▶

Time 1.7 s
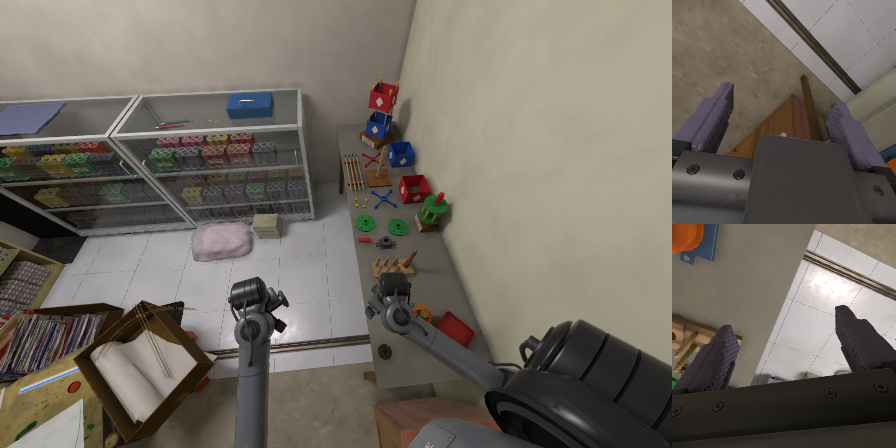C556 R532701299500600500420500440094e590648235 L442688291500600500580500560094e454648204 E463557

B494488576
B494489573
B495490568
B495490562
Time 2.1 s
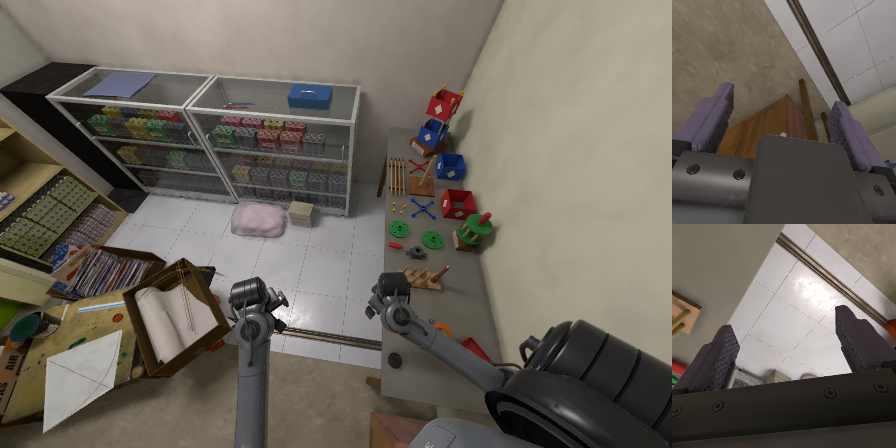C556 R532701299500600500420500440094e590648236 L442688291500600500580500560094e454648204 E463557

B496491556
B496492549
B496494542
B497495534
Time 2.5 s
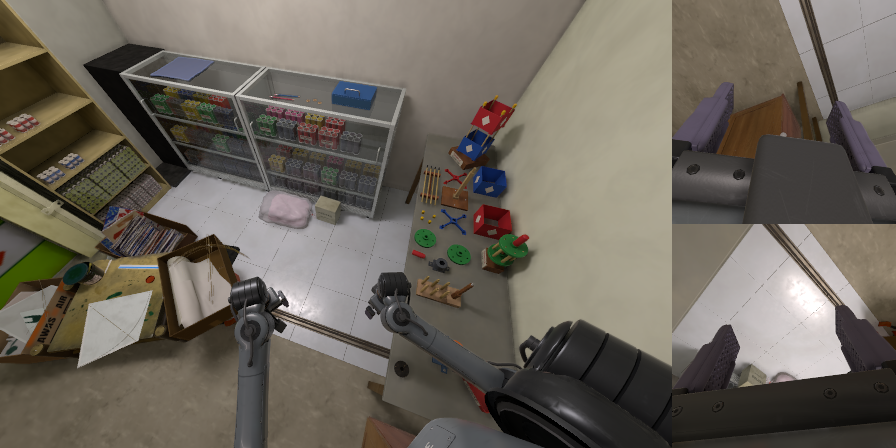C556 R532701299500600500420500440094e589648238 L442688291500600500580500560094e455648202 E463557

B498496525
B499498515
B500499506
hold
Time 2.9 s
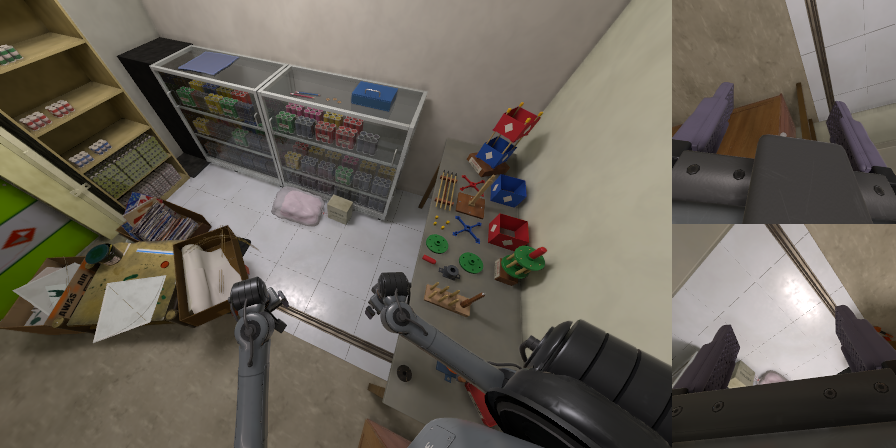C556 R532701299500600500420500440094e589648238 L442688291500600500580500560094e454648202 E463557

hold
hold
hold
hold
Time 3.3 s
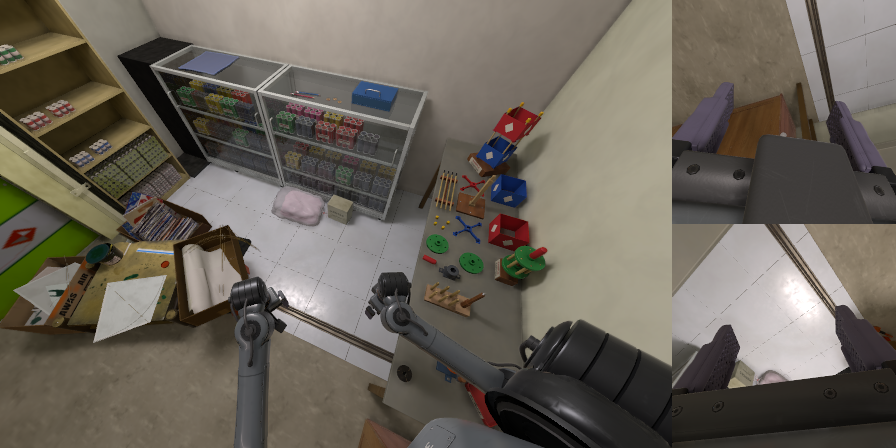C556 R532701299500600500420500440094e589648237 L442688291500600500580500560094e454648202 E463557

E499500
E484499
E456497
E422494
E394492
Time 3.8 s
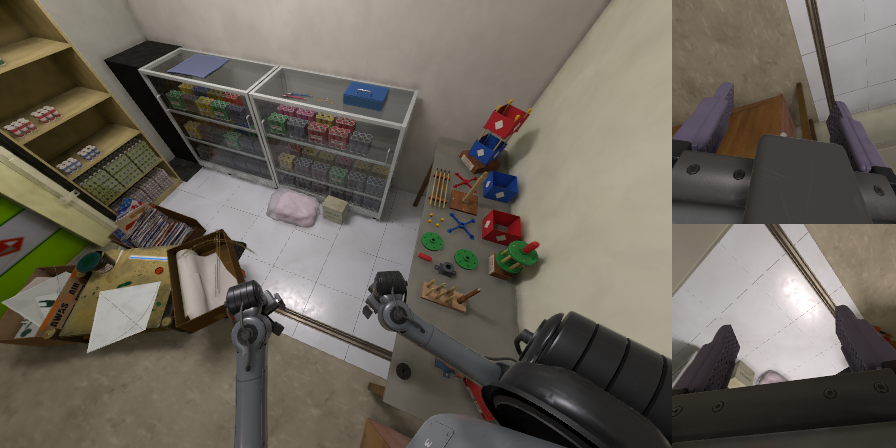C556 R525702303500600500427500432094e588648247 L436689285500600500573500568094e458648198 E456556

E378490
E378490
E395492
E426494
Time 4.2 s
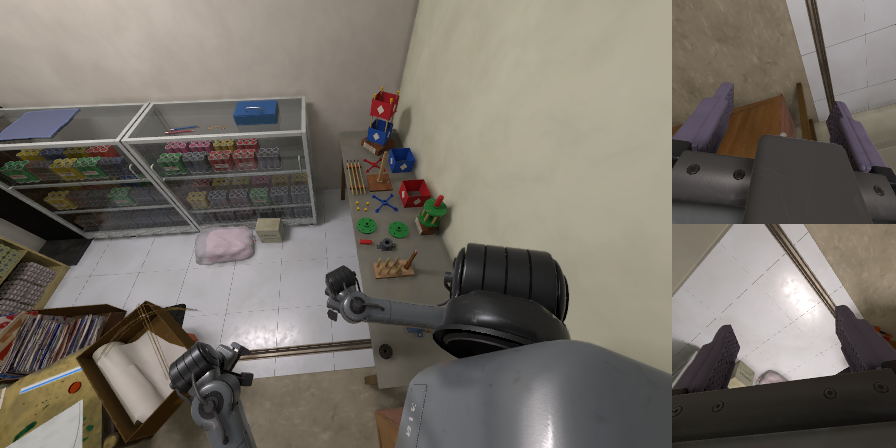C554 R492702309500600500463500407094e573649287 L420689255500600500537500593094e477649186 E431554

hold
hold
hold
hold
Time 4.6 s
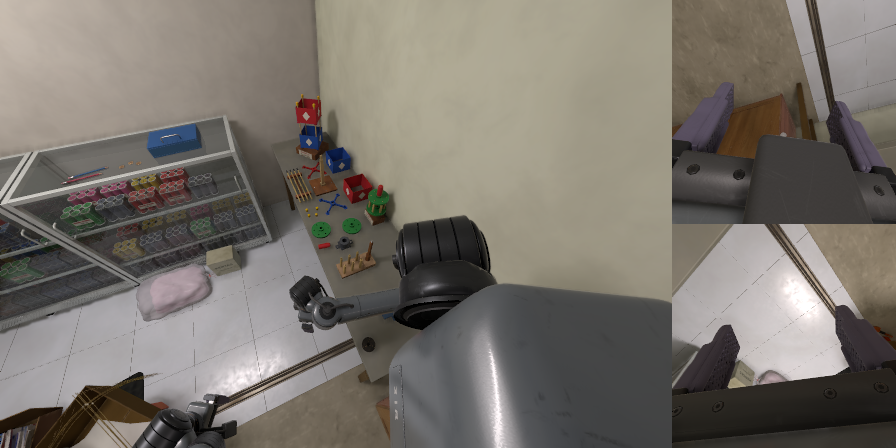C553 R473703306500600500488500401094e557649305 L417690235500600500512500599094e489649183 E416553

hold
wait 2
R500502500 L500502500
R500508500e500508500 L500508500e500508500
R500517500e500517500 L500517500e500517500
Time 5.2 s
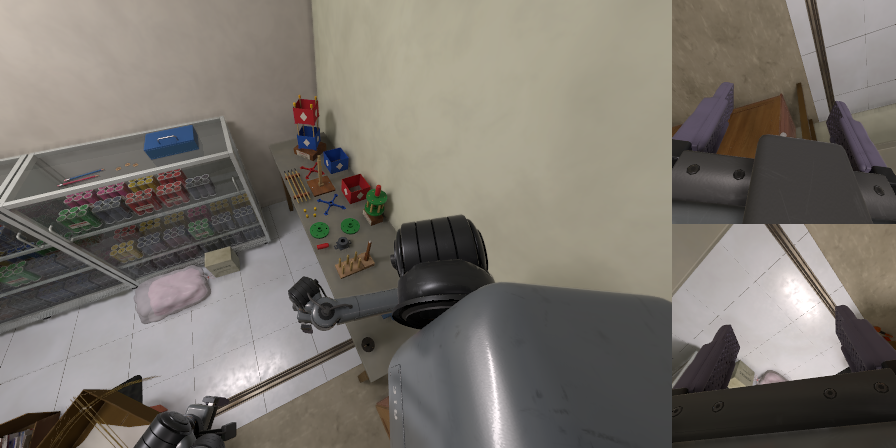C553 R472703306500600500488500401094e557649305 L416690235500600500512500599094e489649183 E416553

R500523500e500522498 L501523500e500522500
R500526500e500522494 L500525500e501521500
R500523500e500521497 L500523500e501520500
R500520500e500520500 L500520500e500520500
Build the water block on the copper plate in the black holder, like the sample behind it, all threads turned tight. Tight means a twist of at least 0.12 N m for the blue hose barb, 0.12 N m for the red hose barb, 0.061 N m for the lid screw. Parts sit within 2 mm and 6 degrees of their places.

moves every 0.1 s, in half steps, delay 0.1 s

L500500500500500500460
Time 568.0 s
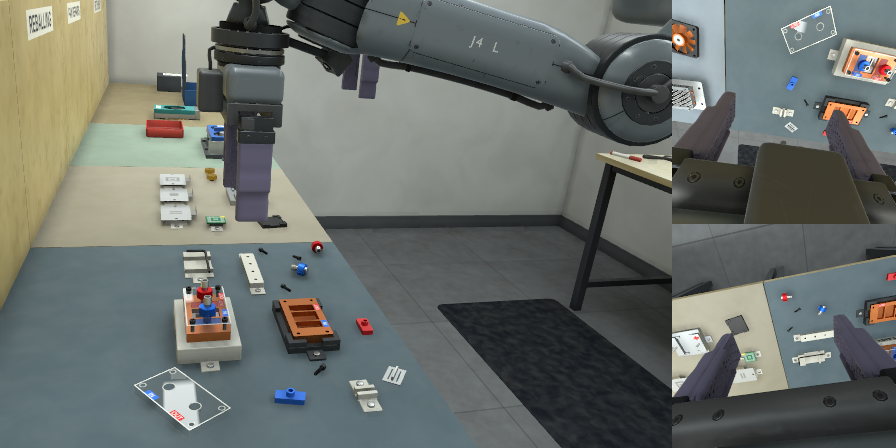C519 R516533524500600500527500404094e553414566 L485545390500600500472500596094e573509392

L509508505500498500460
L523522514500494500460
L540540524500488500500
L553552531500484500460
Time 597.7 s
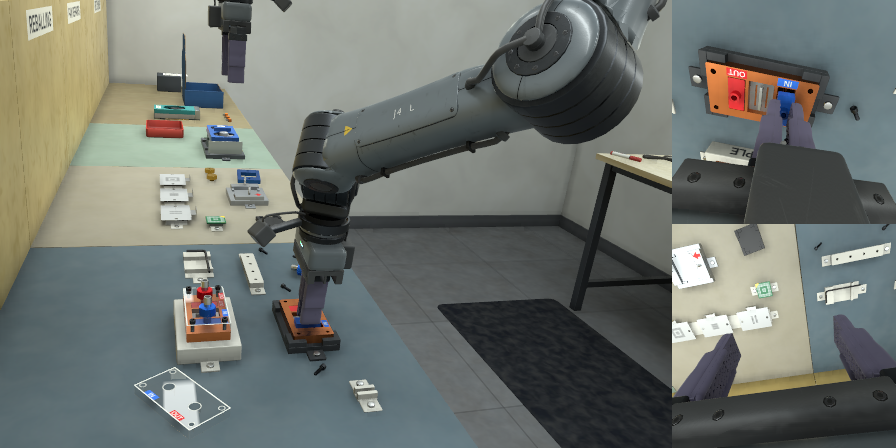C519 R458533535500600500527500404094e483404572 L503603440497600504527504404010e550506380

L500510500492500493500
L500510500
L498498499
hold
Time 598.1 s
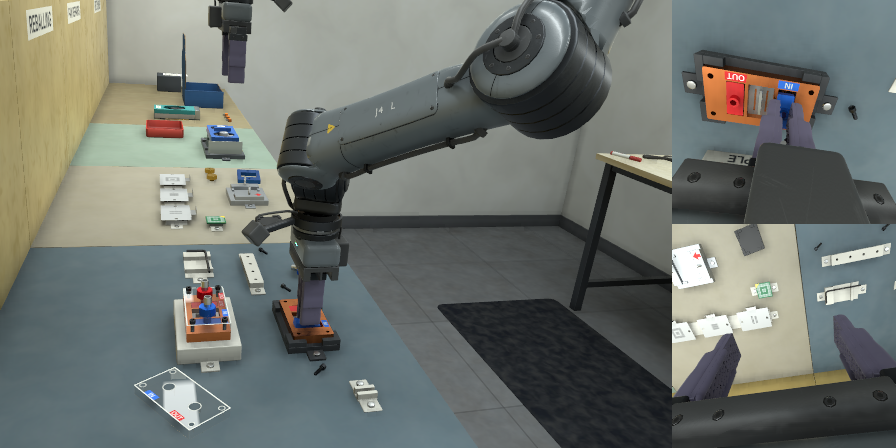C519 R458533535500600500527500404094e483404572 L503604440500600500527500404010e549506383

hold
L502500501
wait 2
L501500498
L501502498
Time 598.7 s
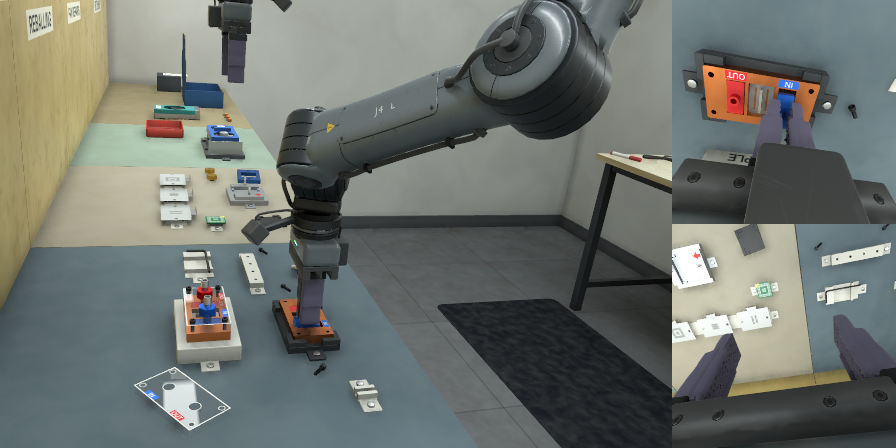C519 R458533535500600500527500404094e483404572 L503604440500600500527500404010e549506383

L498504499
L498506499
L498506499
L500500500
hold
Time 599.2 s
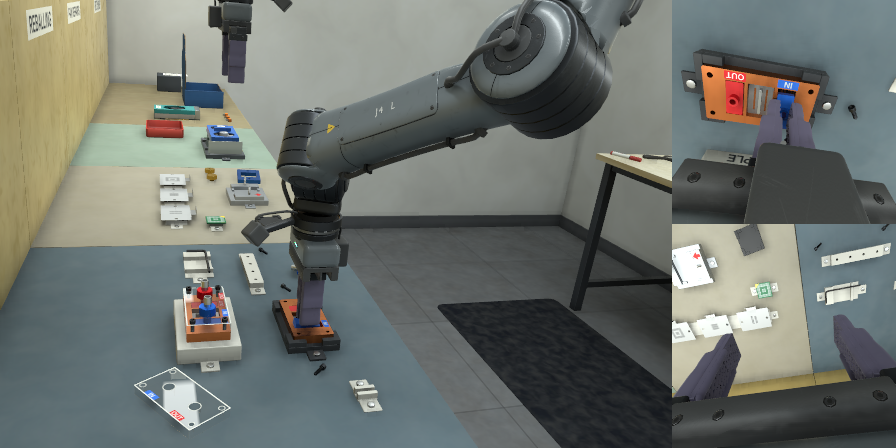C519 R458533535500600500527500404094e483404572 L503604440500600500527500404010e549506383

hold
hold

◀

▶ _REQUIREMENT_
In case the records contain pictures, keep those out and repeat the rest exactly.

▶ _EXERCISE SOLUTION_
Time 1.7 s
C556 R532701299500600500420500440094e590648235 L442688291500600500580500560094e454648204 E463557

B494488576
B494489573
B495490568
B495490562
Time 2.1 s
C556 R532701299500600500420500440094e590648236 L442688291500600500580500560094e454648204 E463557

B496491556
B496492549
B496494542
B497495534
Time 2.5 s
C556 R532701299500600500420500440094e589648238 L442688291500600500580500560094e455648202 E463557

B498496525
B499498515
B500499506
hold
Time 2.9 s
C556 R532701299500600500420500440094e589648238 L442688291500600500580500560094e454648202 E463557

hold
hold
hold
hold
Time 3.3 s
C556 R532701299500600500420500440094e589648237 L442688291500600500580500560094e454648202 E463557

E499500
E484499
E456497
E422494
E394492
Time 3.8 s
C556 R525702303500600500427500432094e588648247 L436689285500600500573500568094e458648198 E456556

E378490
E378490
E395492
E426494
Time 4.2 s
C554 R492702309500600500463500407094e573649287 L420689255500600500537500593094e477649186 E431554

hold
hold
hold
hold
Time 4.6 s
C553 R473703306500600500488500401094e557649305 L417690235500600500512500599094e489649183 E416553

hold
wait 2
R500502500 L500502500
R500508500e500508500 L500508500e500508500
R500517500e500517500 L500517500e500517500
Time 5.2 s
C553 R472703306500600500488500401094e557649305 L416690235500600500512500599094e489649183 E416553

R500523500e500522498 L501523500e500522500
R500526500e500522494 L500525500e501521500
R500523500e500521497 L500523500e501520500
R500520500e500520500 L500520500e500520500
Build the water block on the copper plate in the black holder, like the sample behind it, all threads turned tight. Tight means a twist of at least 0.12 N m for the blue hose barb, 0.12 N m for the red hose barb, 0.061 N m for the lid screw. Parts sit within 2 mm and 6 degrees of their places.

moves every 0.1 s, in half steps, delay 0.1 s

L500500500500500500460
Time 568.0 s
C519 R516533524500600500527500404094e553414566 L485545390500600500472500596094e573509392

L509508505500498500460
L523522514500494500460
L540540524500488500500
L553552531500484500460
Time 597.7 s
C519 R458533535500600500527500404094e483404572 L503603440497600504527504404010e550506380

L500510500492500493500
L500510500
L498498499
hold
Time 598.1 s
C519 R458533535500600500527500404094e483404572 L503604440500600500527500404010e549506383

hold
L502500501
wait 2
L501500498
L501502498
Time 598.7 s
C519 R458533535500600500527500404094e483404572 L503604440500600500527500404010e549506383

L498504499
L498506499
L498506499
L500500500
hold
Time 599.2 s
C519 R458533535500600500527500404094e483404572 L503604440500600500527500404010e549506383

hold
hold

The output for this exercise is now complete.